Monday, January 07, 2013

Reading multiple files with servlets. HTML 5.

Intro

In this example we check how to process the form having one input of file type where a user chooses several files at once. We use Servlet specification of version 3.0 which is implemented in Tomcat server 7. First of all I'd recommend to get familiar with this post to perform proper configuration of your Java application and development environment. Then.. Let's start.
The example (tutorial) application will use simple html page (JSP is not used in this example). That page has one form allowing to choose several files through one dialog and then post button to submit the data. Under the form there will be a frame where the form will return the result to.
Not to make the example too complex lets say our application will be printing the content of each file to that frame with the corresponding filenames. Once you understand how it works you may process the files in any other way rather than printing their content.
So we need to pass through several steps to accomplish the goal. They are:

  1. Create html form
  2. Create servlet
  3. Process the data (read multiple files with servlet)

HTML Form

Form is the facility to post your data from your client to the server. Either you're using CGI approach or servlet like in this example you have to consider two things:
  • which data and in which format you're going to send
  • which URL the server should interpret as your data handler
The simple page body we'll be using looks like this

HTML form - Upload files with servlet example


<body>
 <form id="example-form" 
  action="HandlerServlet" 
  method="post"
  enctype="multipart/form-data" 
  target="resultFrame">
   <input type="file" name="example-input" multiple />
   <input type="submit"/>
 </form>
 <br />
 <iframe name="resultFrame" frameborder="1" width="100%" height="400" scrolling="yes" />
</body>



There are some important things in lines: 3,5,6 and 7.

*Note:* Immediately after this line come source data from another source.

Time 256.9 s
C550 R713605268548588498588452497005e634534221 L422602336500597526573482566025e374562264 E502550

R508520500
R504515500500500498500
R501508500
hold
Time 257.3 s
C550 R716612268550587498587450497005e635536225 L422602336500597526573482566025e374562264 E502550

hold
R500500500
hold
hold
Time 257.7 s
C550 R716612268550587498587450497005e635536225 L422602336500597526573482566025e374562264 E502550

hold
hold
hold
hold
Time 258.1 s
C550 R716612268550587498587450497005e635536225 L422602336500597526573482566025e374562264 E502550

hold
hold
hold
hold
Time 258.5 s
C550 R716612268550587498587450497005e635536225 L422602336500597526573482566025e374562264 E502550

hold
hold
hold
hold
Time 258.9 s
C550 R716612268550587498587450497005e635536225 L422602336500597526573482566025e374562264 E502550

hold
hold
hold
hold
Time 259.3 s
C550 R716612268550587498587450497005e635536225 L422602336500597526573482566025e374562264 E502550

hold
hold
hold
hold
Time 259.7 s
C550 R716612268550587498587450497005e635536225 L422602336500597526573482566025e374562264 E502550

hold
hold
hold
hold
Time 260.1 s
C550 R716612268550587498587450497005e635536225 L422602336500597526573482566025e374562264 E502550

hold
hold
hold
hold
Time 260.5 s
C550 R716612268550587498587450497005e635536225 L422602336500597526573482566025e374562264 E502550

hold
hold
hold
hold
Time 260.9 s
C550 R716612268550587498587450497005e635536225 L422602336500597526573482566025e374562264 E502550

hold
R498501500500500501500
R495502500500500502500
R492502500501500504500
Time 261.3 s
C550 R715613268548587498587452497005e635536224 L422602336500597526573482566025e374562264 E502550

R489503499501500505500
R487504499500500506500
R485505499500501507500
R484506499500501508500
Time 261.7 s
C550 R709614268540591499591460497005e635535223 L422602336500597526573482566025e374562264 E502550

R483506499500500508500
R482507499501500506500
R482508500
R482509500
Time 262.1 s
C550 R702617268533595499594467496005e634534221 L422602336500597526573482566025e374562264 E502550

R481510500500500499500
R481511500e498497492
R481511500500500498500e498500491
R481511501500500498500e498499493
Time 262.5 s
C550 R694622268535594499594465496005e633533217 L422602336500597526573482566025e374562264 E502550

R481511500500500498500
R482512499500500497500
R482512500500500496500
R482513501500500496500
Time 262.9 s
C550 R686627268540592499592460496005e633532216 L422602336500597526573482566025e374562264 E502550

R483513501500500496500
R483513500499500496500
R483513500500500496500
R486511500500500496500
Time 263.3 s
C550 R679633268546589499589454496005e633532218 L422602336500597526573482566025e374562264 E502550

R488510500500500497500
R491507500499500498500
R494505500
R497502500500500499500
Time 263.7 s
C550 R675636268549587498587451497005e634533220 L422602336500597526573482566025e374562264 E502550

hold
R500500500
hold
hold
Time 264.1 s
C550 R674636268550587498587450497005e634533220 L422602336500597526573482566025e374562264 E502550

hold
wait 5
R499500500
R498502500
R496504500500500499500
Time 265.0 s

  • HandlerServlet is actually relative URL to be considered by the server as handler of the data that is coming from your form
  • enctype is the attribute which should be set to "multipart/form-data" if you're going send file content. Otherwise you'll be sending the only file names
  • target attribute specifies the frame the server response will be printed out to (you should have the frame with corresponding name on your page like we do)
  • multiple is the attribute wich should be specified if you'd like to choose several files simultaneously (not working in IE pre 10)
Now you're ready to write some server code.

Creating servlet

Writing a servlet is not a rocket science. You simply need to create new class, extend it from javax.servlet.http.HttpServlet and override some methods. We're going to override the only one - "protected void doPost(..)" which actually takes the client request wrapped with "HttpServletRequest req". Latter contains all the data we need to reach our goal (retrieve the content of the files sent from the client). So the skeleton will look like this:

@MultipartConfig
public class HandlerServlet extends HttpServlet{

 /**
  * 
  */
 private static final long serialVersionUID = -717277851360696409L;

 @Override
 protected void doPost(HttpServletRequest req, HttpServletResponse resp)
   throws ServletException, IOException {

 }
}
NB! Notice that the annotation (line: 1) is pretty much important. Having no such one specified you would not be able to parse your request into the parts.
Register your servlet in web.xml file so that the server knows which URL is associated with it. Use this example:

  <servlet>
    <description></description>
    <display-name>HandlerServlet</display-name>
    <servlet-name>HandlerServlet</servlet-name>
    <servlet-class>your.package.HandlerServlet</servlet-class>
  </servlet>
  <servlet-mapping>
    <servlet-name>HandlerServlet</servlet-name>
    <url-pattern>/HandlerServlet</url-pattern>
  </servlet-mapping>

, where your.package is the package you place your servlet to.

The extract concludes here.